How to Use LLMs Effectively
This is a narrative theme synthesising practical guidance for working with large language models — drawn primarily from How I Use LLMs and Deep Dive into LLMs like ChatGPT by Andrej Karpathy.
The central principle
Know what you’re talking to: a compressed, probabilistic snapshot of the internet, with a learned assistant persona, frozen at a training cutoff, running in a stateless session. Every practical habit flows from this model.
Habits by category
Model selection
- Know which model you are using. Free tiers use smaller, weaker models. The difference in quality is material for professional use.
- Match the model to the task. Try the fast, non-thinking model first. Escalate to a reasoning model (o3, Claude extended thinking, DeepSeek-R1) for hard maths, code, or multi-step reasoning. Non-thinking models are faster and usually sufficient for factual and creative tasks.
- Use multiple models (the LLM Council). For important decisions — technical or personal — query multiple frontier models and compare. Disagreements are informative.
Context hygiene
- Start a new chat when switching topics. Irrelevant tokens in the context window can degrade output and slow the model. Keep working memory clean.
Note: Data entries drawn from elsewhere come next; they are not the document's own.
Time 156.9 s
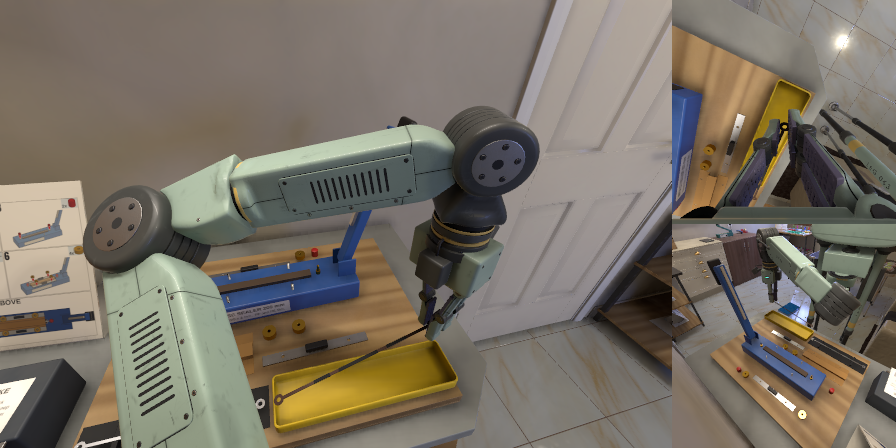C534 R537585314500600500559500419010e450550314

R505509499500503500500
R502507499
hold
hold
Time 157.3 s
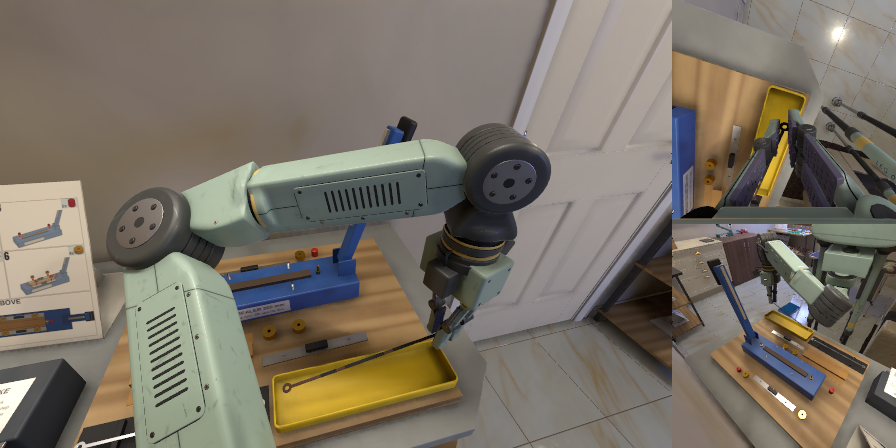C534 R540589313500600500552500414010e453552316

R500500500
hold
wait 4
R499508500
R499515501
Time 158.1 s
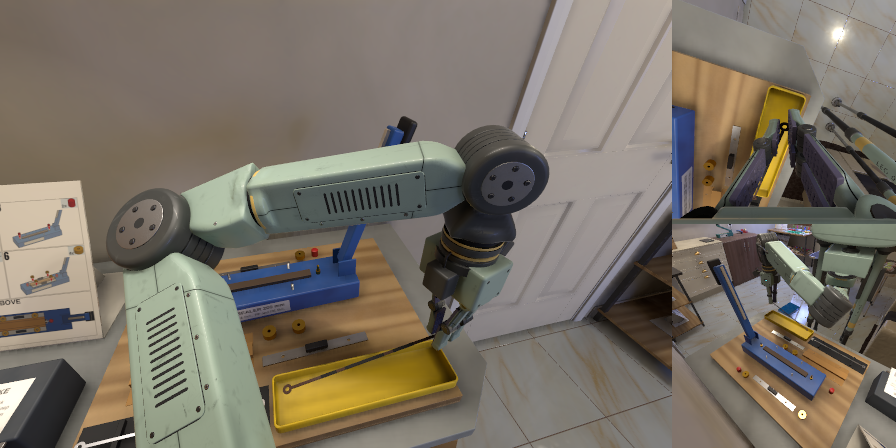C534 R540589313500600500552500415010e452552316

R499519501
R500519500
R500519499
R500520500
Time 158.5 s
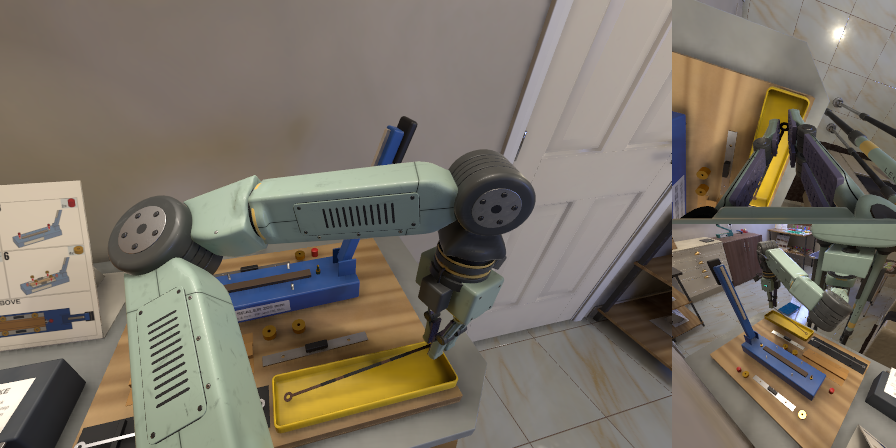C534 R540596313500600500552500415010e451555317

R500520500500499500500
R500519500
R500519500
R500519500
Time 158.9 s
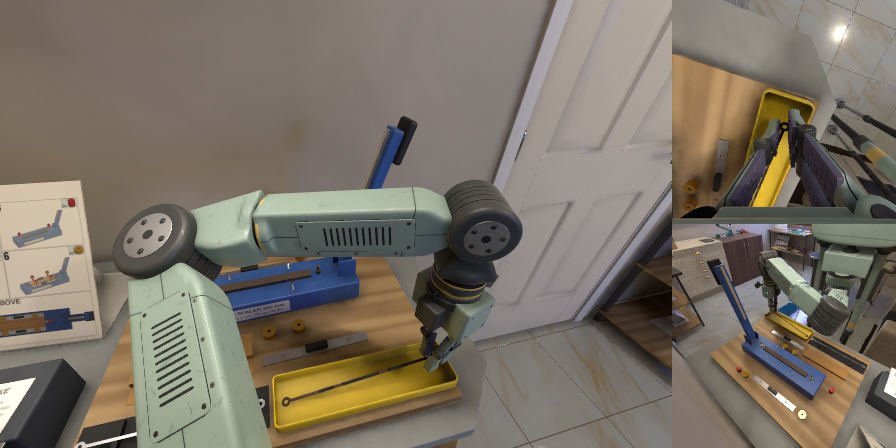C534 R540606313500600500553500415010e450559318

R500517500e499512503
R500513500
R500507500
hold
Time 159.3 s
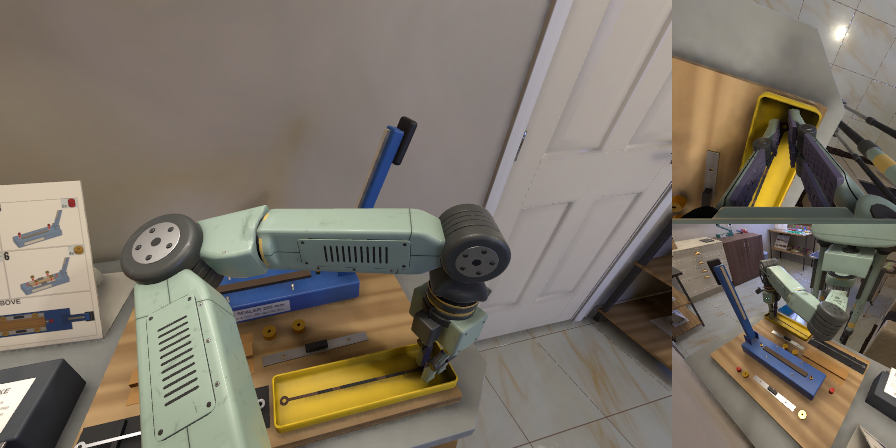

- Paste information in; don’t rely on recall. Parametric memory is vague and prone to hallucination. If you need accurate information, put it in the context window via file upload or copy-paste.
Tool use
- Use web search for time-sensitive queries. Anything that could be answered by a Google search and skimming the top links: use the search tool.
- Use a Python interpreter for arithmetic and analysis. Don’t trust the model’s mental arithmetic. A one-liner in Python is more reliable.
- Use file upload for reading documents. Upload PDFs, papers, or web pages. The model reads alongside you as a knowledgeable collaborator.
- Use deep research for multi-source research tasks. Expect a 10-minute run, treat the output as a first draft, and follow citations.
Prompting
- Few-shot beats zero-shot. Don’t just describe the task — give examples of input and output. Always.
- Let the model think. Don’t force an answer into the first token. Chain-of-thought prompting — “think step by step” — works because it distributes reasoning across tokens.
- For recurring tasks, save few-shot prompts as Custom GPTs, Claude Projects, or equivalent presets.
Verification
- Read generated code. The model is a capable but absent-minded analyst. It will silently substitute placeholder values, make arithmetic errors in narration, or miss a context-dependent constraint.
- Follow citations from research outputs. Deep Research reports can hallucinate or misattribute. Verify what matters.
- Ask the model to transcribe before trusting. When the model processes an image or document, ask it to transcribe what it extracted so you can verify accuracy.
Interface
- Speak rather than type. Faster, and transcription (via Super Whisper or native mobile input) is now reliable for most purposes.
- Use Custom Instructions for persistent preferences — tone, format, domain context — so you don’t re-explain them each session.
The verification discipline
Across all these habits, a consistent discipline: always verify what matters. The model is a powerful accelerator, not a source of truth. It will produce confidently wrong answers. The cost of that confidence is borne by the user, not the model.